The file: tutorial/foundations/lesson-01-news-events.sql.

Run it directly:

Terminal window
duckdb < tutorial/foundations/lesson-01-news-events.sql

The lesson is one SQL file. Reading top to bottom:

  1. Drop + create the news_events table from a literal VALUES block: three users, six articles, fourteen events, two event types (impression, click), five topics.
  2. Create article_metrics — a view computing impressions, clicks, and CTR per article. Note the nullif(...,0) guard against zero-impression divides.
  3. Create user_topic_affinity — a view computing impressions, clicks, and topic-level CTR per (user, topic). This is the simplest cold-start signal in the tutorial.
  4. Print three labelled sections of the underlying tables for visual inspection: raw events, article metrics, user-topic affinity.
  5. Compute a starter candidate score for every (user, article) pair the user has not already seen:
    starter_score = 0.7 · user_topic_ctr + 0.3 · article_ctr
    Articles already shown to the user are excluded via LEFT JOIN ... WHERE seen.article_id IS NULL.
  6. End with a checkpoint question — answer it from the output: Which user has the strongest sports signal, and which unseen article would the starter score rank highest for that user?

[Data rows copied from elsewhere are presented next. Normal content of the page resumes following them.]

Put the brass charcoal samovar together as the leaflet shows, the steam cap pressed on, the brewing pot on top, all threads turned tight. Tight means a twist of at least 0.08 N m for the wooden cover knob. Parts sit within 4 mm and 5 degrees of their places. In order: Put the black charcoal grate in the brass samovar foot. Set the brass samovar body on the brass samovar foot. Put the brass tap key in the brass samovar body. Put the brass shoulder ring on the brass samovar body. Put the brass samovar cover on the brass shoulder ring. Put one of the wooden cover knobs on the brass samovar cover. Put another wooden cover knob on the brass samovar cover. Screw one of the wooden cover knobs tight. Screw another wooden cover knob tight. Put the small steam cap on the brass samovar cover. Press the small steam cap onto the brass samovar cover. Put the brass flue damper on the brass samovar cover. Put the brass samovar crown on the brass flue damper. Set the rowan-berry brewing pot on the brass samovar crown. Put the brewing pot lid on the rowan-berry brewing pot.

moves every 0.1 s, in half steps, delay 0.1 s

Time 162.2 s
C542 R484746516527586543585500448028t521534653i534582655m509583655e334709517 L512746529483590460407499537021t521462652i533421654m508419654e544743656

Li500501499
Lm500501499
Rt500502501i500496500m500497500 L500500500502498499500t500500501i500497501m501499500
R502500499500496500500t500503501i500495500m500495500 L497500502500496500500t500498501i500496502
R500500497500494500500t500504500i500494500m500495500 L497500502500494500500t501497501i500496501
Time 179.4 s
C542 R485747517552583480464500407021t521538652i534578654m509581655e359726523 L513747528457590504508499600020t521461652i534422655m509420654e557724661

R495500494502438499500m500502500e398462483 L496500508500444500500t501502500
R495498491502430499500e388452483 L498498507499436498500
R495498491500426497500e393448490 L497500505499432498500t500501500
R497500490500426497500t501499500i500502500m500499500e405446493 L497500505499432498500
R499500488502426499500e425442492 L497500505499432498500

What the lesson teaches that later modules rely on

Section titled “What the lesson teaches that later modules rely on”
  • The two-event vocabulary (impression and click). Every downstream metric in evaluation reduces to these two atoms.
  • Per-article CTR with a divide-by-zero guard. That guard pattern reappears every time a metric divides by impression counts.
  • The candidate-set shape. Already-seen articles are excluded before ranking, not as a separate filter step. The modeling module keeps the same boundary when it swaps the starter score for cosine similarity over sentence embeddings.
  • Checkpoint questions as the lesson’s correctness gate. A lesson is not “run; it printed something.” A lesson is “run; the printed output answers the checkpoint.” That discipline scales to every later module.
  • No Python. No dependencies beyond DuckDB.
  • No real data — the VALUES block is small enough that you can read it.
  • No persistence beyond the views (CREATE VIEW, not CREATE TABLE AS). Reset by re-running.

Run ingestion when you are ready to replace the fourteen rows with millions. The data shape stays exactly the same; the column names stay the same; only the source changes.